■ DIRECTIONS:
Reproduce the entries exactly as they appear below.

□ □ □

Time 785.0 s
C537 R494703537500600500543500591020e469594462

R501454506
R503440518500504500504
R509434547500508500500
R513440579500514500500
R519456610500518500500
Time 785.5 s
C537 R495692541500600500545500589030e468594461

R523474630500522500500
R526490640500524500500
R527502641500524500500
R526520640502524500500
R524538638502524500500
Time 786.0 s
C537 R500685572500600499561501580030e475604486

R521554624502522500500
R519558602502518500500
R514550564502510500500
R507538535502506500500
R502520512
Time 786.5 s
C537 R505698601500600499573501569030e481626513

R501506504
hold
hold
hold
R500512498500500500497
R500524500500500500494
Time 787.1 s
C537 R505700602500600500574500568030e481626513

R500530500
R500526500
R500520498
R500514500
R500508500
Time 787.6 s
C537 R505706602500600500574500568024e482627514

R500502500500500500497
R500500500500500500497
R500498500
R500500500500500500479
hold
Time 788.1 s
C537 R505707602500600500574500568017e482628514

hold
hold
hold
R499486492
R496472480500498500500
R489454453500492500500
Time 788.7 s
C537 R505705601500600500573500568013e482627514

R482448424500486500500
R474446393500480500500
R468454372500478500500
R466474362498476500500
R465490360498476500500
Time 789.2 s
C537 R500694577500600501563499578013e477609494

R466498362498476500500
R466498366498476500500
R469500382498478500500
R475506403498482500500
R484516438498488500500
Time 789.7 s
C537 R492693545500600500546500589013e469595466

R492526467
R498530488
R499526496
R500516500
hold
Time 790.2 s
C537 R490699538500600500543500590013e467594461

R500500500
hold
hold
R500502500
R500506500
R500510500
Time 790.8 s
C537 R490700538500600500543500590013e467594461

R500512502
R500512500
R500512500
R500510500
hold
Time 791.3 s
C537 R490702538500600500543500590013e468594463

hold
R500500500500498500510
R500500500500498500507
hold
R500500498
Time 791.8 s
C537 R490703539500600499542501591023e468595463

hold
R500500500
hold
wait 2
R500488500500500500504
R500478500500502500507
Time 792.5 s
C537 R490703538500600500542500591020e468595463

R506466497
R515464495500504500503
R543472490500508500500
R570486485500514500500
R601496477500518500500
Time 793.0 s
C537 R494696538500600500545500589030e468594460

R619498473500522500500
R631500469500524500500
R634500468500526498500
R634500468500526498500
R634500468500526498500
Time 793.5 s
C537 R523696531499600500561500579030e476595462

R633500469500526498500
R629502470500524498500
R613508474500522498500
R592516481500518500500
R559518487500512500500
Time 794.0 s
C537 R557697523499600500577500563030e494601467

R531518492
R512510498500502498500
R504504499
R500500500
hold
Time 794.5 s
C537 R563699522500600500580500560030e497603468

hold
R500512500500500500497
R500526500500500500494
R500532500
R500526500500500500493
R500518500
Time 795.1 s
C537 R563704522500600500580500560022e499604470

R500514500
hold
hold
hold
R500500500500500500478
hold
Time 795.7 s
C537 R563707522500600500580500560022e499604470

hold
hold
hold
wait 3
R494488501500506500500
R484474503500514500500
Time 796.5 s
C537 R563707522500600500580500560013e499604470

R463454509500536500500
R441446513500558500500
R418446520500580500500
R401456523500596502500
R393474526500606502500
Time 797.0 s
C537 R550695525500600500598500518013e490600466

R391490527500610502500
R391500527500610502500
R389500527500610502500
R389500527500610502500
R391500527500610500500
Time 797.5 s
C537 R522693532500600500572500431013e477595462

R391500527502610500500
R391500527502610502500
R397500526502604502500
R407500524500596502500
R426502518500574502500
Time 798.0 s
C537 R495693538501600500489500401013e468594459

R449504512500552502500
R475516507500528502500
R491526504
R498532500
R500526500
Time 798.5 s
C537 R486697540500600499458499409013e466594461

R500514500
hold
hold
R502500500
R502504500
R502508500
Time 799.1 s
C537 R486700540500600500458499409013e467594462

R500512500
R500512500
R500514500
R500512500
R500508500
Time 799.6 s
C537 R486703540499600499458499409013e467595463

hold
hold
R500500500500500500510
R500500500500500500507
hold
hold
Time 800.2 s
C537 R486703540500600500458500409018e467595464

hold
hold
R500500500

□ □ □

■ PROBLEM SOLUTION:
Time 785.0 s
C537 R494703537500600500543500591020e469594462

R501454506
R503440518500504500504
R509434547500508500500
R513440579500514500500
R519456610500518500500
Time 785.5 s
C537 R495692541500600500545500589030e468594461

R523474630500522500500
R526490640500524500500
R527502641500524500500
R526520640502524500500
R524538638502524500500
Time 786.0 s
C537 R500685572500600499561501580030e475604486

R521554624502522500500
R519558602502518500500
R514550564502510500500
R507538535502506500500
R502520512
Time 786.5 s
C537 R505698601500600499573501569030e481626513

R501506504
hold
hold
hold
R500512498500500500497
R500524500500500500494
Time 787.1 s
C537 R505700602500600500574500568030e481626513

R500530500
R500526500
R500520498
R500514500
R500508500
Time 787.6 s
C537 R505706602500600500574500568024e482627514

R500502500500500500497
R500500500500500500497
R500498500
R500500500500500500479
hold
Time 788.1 s
C537 R505707602500600500574500568017e482628514

hold
hold
hold
R499486492
R496472480500498500500
R489454453500492500500
Time 788.7 s
C537 R505705601500600500573500568013e482627514

R482448424500486500500
R474446393500480500500
R468454372500478500500
R466474362498476500500
R465490360498476500500
Time 789.2 s
C537 R500694577500600501563499578013e477609494

R466498362498476500500
R466498366498476500500
R469500382498478500500
R475506403498482500500
R484516438498488500500
Time 789.7 s
C537 R492693545500600500546500589013e469595466

R492526467
R498530488
R499526496
R500516500
hold
Time 790.2 s
C537 R490699538500600500543500590013e467594461

R500500500
hold
hold
R500502500
R500506500
R500510500
Time 790.8 s
C537 R490700538500600500543500590013e467594461

R500512502
R500512500
R500512500
R500510500
hold
Time 791.3 s
C537 R490702538500600500543500590013e468594463

hold
R500500500500498500510
R500500500500498500507
hold
R500500498
Time 791.8 s
C537 R490703539500600499542501591023e468595463

hold
R500500500
hold
wait 2
R500488500500500500504
R500478500500502500507
Time 792.5 s
C537 R490703538500600500542500591020e468595463

R506466497
R515464495500504500503
R543472490500508500500
R570486485500514500500
R601496477500518500500
Time 793.0 s
C537 R494696538500600500545500589030e468594460

R619498473500522500500
R631500469500524500500
R634500468500526498500
R634500468500526498500
R634500468500526498500
Time 793.5 s
C537 R523696531499600500561500579030e476595462

R633500469500526498500
R629502470500524498500
R613508474500522498500
R592516481500518500500
R559518487500512500500
Time 794.0 s
C537 R557697523499600500577500563030e494601467

R531518492
R512510498500502498500
R504504499
R500500500
hold
Time 794.5 s
C537 R563699522500600500580500560030e497603468

hold
R500512500500500500497
R500526500500500500494
R500532500
R500526500500500500493
R500518500
Time 795.1 s
C537 R563704522500600500580500560022e499604470

R500514500
hold
hold
hold
R500500500500500500478
hold
Time 795.7 s
C537 R563707522500600500580500560022e499604470

hold
hold
hold
wait 3
R494488501500506500500
R484474503500514500500
Time 796.5 s
C537 R563707522500600500580500560013e499604470

R463454509500536500500
R441446513500558500500
R418446520500580500500
R401456523500596502500
R393474526500606502500
Time 797.0 s
C537 R550695525500600500598500518013e490600466

R391490527500610502500
R391500527500610502500
R389500527500610502500
R389500527500610502500
R391500527500610500500
Time 797.5 s
C537 R522693532500600500572500431013e477595462

R391500527502610500500
R391500527502610502500
R397500526502604502500
R407500524500596502500
R426502518500574502500
Time 798.0 s
C537 R495693538501600500489500401013e468594459

R449504512500552502500
R475516507500528502500
R491526504
R498532500
R500526500
Time 798.5 s
C537 R486697540500600499458499409013e466594461

R500514500
hold
hold
R502500500
R502504500
R502508500
Time 799.1 s
C537 R486700540500600500458499409013e467594462

R500512500
R500512500
R500514500
R500512500
R500508500
Time 799.6 s
C537 R486703540499600499458499409013e467595463

hold
hold
R500500500500500500510
R500500500500500500507
hold
hold
Time 800.2 s
C537 R486703540500600500458500409018e467595464

hold
hold
R500500500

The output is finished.